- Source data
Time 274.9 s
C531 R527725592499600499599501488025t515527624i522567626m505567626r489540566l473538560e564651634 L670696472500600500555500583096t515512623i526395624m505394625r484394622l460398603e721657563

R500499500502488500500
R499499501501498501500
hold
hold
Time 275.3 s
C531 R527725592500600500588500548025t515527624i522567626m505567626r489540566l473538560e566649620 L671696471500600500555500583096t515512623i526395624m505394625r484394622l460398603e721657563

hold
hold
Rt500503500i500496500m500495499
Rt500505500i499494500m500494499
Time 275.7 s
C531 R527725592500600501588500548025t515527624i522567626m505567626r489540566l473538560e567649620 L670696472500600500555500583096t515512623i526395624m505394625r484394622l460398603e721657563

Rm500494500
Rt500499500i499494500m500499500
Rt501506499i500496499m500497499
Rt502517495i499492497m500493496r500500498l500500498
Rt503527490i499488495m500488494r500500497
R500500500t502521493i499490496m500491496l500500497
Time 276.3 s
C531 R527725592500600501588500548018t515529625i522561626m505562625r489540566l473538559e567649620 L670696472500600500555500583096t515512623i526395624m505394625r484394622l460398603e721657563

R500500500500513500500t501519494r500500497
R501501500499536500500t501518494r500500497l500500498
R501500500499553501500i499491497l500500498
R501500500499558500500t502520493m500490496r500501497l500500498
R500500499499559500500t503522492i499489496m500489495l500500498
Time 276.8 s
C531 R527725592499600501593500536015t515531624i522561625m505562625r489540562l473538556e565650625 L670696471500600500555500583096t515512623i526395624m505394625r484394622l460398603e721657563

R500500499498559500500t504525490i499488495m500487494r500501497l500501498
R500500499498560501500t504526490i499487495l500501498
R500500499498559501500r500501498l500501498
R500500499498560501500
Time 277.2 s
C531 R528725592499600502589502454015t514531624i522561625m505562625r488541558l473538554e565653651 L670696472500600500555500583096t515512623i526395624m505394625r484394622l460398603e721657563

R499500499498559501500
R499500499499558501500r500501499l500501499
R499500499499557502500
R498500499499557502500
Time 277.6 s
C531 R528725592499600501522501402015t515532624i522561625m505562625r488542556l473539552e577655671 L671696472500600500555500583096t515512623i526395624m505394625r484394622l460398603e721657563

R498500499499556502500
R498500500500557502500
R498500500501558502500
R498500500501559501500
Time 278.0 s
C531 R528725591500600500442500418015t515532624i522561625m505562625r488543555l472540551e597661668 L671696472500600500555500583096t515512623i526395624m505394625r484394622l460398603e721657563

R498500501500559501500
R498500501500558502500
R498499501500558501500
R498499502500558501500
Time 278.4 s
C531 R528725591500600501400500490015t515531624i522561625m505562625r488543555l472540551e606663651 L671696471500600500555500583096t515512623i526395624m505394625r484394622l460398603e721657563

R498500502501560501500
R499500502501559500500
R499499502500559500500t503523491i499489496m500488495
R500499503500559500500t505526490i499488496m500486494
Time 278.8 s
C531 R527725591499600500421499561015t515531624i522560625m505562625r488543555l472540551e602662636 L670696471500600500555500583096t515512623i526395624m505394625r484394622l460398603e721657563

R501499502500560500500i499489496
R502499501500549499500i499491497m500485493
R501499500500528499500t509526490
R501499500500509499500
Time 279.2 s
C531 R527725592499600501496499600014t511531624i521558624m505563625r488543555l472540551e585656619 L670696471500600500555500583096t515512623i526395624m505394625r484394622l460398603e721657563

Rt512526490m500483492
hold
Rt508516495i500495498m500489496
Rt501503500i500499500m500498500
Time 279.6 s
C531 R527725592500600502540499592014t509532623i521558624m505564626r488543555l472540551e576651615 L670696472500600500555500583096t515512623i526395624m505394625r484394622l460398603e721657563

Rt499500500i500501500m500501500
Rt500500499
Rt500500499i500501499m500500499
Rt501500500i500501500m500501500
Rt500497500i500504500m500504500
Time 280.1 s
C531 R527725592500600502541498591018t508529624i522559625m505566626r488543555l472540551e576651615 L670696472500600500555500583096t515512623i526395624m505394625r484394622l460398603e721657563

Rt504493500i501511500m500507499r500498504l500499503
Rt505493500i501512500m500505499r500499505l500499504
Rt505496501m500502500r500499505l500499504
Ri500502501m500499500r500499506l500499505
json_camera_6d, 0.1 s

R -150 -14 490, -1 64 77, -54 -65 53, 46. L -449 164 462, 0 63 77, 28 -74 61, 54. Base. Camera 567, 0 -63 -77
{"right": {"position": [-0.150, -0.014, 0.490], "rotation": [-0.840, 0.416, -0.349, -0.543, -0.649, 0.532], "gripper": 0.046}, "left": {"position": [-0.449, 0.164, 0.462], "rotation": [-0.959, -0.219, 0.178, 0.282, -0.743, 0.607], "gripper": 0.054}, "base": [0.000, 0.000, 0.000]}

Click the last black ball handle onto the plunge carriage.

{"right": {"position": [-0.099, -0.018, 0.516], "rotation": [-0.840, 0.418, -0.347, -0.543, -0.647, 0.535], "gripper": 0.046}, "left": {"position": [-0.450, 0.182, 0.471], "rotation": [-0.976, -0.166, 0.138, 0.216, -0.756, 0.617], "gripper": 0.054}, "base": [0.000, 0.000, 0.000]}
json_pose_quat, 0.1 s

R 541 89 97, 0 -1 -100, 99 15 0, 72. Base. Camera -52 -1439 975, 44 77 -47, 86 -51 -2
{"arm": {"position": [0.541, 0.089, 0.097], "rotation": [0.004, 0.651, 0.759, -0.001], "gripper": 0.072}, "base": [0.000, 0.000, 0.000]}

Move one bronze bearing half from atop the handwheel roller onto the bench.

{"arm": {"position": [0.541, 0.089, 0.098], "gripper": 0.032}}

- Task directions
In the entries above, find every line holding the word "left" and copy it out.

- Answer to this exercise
{"right": {"position": [-0.150, -0.014, 0.490], "rotation": [-0.840, 0.416, -0.349, -0.543, -0.649, 0.532], "gripper": 0.046}, "left": {"position": [-0.449, 0.164, 0.462], "rotation": [-0.959, -0.219, 0.178, 0.282, -0.743, 0.607], "gripper": 0.054}, "base": [0.000, 0.000, 0.000]}
{"right": {"position": [-0.099, -0.018, 0.516], "rotation": [-0.840, 0.418, -0.347, -0.543, -0.647, 0.535], "gripper": 0.046}, "left": {"position": [-0.450, 0.182, 0.471], "rotation": [-0.976, -0.166, 0.138, 0.216, -0.756, 0.617], "gripper": 0.054}, "base": [0.000, 0.000, 0.000]}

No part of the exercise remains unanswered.